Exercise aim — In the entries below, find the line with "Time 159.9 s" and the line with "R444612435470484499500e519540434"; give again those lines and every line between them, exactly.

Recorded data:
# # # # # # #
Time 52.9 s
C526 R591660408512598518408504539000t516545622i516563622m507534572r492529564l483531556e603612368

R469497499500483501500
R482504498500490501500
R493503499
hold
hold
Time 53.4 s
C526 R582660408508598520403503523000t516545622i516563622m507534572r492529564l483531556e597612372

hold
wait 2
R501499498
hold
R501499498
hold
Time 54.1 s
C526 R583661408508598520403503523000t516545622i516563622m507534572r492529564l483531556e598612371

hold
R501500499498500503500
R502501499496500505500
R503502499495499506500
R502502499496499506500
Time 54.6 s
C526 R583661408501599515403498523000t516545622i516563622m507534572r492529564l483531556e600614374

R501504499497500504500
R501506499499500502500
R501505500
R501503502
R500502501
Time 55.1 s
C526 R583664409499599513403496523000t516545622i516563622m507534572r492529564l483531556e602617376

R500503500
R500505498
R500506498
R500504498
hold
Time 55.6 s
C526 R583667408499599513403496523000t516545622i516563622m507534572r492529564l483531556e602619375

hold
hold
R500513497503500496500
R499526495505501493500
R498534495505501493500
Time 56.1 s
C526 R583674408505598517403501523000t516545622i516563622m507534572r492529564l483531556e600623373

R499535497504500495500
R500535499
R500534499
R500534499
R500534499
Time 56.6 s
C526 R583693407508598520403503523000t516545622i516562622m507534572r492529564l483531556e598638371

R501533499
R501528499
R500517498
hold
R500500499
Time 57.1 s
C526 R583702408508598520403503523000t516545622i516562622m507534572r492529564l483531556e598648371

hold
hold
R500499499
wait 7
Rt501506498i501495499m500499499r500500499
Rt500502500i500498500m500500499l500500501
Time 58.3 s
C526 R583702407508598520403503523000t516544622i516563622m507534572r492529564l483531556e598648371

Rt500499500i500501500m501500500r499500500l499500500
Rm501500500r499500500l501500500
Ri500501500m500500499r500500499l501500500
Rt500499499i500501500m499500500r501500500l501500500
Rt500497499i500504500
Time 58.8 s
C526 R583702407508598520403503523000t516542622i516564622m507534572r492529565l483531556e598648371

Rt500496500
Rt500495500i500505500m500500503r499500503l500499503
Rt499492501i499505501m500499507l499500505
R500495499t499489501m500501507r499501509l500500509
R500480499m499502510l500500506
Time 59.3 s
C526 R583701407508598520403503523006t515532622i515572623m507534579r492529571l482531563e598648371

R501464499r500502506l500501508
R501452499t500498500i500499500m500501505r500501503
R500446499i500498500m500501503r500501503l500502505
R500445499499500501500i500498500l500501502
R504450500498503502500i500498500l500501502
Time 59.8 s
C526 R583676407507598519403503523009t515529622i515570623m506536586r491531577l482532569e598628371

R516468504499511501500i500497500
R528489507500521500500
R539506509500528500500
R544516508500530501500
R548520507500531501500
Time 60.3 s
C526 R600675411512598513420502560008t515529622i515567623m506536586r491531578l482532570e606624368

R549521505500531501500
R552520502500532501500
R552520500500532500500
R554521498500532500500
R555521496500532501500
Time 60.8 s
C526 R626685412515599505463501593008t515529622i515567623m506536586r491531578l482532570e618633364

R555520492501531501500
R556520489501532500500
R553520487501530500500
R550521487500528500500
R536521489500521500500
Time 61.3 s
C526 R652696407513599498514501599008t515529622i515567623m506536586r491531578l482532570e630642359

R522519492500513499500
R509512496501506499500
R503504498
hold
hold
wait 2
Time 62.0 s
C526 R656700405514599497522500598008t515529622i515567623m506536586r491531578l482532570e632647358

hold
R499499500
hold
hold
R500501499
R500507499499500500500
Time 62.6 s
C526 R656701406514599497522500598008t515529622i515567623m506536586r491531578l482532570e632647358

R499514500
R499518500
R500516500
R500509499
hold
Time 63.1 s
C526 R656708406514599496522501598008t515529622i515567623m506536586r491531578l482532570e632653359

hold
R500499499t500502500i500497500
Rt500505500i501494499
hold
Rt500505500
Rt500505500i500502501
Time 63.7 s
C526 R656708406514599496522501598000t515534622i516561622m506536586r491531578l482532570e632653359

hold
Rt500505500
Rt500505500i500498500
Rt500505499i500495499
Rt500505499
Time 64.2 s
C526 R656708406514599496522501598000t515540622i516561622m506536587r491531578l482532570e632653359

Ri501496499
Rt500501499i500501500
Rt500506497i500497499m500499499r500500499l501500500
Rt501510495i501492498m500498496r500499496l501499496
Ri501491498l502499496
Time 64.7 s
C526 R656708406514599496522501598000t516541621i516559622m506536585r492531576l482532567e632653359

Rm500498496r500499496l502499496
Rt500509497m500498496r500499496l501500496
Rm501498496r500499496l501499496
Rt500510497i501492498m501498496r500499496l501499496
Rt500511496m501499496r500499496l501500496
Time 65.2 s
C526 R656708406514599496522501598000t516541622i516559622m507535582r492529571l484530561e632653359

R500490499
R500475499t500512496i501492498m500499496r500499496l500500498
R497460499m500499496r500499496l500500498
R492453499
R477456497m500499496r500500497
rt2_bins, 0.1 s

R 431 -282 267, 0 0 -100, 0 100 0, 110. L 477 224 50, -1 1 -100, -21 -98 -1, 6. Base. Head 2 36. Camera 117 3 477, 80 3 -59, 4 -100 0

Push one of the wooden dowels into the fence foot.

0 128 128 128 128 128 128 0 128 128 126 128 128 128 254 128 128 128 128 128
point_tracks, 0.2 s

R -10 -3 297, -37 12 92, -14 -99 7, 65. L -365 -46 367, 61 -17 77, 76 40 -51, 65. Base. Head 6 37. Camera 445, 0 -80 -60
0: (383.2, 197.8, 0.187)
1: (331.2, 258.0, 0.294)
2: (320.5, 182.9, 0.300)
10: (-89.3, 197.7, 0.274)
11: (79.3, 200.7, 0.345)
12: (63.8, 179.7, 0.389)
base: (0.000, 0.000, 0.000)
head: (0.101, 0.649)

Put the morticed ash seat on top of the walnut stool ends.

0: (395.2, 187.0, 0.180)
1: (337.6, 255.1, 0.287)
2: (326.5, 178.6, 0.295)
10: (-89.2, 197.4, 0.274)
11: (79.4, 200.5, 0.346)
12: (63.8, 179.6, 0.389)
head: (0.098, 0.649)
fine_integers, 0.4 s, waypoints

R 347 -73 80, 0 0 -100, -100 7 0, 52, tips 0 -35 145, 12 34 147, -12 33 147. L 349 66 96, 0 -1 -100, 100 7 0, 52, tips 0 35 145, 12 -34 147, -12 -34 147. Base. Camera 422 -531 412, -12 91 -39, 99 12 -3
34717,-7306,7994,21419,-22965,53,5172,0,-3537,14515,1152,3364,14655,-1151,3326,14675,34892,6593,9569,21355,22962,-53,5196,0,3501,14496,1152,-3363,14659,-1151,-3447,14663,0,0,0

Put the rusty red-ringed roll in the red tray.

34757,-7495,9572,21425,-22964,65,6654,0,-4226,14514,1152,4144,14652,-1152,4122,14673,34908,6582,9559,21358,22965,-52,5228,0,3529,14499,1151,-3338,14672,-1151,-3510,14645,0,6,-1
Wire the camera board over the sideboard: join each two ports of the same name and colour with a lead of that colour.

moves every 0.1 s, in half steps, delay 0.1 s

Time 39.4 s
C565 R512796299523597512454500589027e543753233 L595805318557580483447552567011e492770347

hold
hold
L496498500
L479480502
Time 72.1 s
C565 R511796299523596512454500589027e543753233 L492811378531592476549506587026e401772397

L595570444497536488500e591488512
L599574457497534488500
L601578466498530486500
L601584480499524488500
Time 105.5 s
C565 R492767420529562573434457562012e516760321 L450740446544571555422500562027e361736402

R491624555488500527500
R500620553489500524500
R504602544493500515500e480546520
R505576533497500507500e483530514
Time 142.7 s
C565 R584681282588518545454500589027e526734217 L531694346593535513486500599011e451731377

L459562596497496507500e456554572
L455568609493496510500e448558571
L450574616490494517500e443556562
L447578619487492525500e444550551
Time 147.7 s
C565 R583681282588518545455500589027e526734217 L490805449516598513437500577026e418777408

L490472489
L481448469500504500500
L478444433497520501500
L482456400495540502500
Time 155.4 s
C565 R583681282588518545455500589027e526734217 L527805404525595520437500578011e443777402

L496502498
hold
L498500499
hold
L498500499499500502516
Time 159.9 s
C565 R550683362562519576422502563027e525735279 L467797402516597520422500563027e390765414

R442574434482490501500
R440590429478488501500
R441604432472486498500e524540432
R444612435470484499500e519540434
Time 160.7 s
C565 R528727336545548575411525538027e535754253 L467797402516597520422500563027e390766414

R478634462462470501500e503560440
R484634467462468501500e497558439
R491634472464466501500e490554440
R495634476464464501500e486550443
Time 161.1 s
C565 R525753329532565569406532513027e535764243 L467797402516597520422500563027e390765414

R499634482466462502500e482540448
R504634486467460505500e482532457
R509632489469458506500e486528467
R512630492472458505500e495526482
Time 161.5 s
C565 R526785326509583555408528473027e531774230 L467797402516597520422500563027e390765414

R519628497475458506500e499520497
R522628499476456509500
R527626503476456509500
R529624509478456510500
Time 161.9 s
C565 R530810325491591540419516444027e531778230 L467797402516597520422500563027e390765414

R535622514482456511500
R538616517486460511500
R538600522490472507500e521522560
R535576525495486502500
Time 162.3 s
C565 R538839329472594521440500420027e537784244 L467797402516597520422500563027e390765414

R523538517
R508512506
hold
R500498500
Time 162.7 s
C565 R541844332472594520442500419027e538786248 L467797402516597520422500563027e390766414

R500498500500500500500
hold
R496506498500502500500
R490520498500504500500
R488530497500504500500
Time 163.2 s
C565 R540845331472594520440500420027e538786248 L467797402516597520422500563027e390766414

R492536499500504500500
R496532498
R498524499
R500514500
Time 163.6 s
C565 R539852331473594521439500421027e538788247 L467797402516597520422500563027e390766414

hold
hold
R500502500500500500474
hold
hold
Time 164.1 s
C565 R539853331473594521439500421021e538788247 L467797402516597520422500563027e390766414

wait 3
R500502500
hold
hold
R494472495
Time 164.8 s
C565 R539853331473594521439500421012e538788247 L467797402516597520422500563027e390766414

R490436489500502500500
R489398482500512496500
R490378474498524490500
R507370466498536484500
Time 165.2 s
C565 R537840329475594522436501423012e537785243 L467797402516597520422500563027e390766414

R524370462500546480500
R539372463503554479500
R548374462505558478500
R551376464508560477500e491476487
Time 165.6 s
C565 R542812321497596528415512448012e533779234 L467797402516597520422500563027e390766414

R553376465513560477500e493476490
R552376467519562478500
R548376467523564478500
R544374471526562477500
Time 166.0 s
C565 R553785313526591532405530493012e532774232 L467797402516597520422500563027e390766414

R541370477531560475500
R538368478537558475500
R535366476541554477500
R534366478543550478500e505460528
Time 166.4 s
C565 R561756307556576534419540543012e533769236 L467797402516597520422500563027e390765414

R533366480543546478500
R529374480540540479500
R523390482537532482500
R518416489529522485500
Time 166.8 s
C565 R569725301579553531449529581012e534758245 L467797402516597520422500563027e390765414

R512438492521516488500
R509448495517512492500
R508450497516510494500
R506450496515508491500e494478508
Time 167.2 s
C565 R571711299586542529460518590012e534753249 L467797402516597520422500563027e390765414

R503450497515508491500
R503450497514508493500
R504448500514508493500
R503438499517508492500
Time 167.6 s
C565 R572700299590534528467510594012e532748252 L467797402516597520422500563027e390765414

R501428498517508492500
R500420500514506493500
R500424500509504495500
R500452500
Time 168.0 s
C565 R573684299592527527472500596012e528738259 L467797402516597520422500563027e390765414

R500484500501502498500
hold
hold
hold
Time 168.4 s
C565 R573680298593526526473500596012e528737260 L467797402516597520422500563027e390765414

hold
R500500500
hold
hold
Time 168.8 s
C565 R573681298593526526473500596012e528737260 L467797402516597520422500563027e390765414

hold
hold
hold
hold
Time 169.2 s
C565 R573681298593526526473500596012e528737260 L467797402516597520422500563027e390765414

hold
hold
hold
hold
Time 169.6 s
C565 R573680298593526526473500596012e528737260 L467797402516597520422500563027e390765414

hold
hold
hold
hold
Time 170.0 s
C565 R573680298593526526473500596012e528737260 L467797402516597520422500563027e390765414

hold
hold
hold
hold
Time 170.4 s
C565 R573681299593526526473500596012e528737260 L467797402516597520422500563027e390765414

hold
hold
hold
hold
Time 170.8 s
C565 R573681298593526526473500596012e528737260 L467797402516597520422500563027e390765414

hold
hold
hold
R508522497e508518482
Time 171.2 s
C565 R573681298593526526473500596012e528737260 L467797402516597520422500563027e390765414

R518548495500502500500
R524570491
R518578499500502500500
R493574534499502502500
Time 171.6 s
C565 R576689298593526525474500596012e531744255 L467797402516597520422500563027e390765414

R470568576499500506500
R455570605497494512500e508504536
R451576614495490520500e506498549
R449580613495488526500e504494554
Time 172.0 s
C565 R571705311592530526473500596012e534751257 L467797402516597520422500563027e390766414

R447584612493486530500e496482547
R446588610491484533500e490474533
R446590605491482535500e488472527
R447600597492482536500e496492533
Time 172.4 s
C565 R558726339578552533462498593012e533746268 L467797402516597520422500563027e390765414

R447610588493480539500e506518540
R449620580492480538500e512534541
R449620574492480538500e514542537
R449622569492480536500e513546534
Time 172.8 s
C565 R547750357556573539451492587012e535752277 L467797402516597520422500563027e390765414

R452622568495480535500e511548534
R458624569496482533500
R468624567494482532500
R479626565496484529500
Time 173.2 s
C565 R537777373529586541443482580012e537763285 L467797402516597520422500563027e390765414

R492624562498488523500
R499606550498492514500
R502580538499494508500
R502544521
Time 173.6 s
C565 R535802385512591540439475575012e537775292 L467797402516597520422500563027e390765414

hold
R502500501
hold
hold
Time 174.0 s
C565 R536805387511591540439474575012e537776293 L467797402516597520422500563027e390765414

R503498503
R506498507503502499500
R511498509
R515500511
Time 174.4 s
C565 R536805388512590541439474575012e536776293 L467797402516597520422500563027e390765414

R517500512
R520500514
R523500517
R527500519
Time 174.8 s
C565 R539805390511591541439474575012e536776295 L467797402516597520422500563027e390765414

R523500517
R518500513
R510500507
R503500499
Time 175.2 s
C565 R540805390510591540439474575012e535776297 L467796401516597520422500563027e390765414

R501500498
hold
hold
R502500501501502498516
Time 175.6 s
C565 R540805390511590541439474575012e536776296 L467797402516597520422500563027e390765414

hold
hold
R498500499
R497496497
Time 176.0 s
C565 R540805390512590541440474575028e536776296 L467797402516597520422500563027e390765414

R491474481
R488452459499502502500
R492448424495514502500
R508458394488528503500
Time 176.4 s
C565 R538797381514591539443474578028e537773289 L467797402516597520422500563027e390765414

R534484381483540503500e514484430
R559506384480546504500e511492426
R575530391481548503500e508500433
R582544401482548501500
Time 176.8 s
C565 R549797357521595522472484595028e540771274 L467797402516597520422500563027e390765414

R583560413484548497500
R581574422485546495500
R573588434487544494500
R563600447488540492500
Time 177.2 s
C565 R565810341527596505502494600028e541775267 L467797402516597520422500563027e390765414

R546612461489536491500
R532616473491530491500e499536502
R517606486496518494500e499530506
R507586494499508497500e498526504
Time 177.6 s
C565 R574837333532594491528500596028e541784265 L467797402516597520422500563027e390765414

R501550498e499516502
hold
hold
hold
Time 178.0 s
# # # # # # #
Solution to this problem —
Time 159.9 s
C565 R550683362562519576422502563027e525735279 L467797402516597520422500563027e390765414

R442574434482490501500
R440590429478488501500
R441604432472486498500e524540432
R444612435470484499500e519540434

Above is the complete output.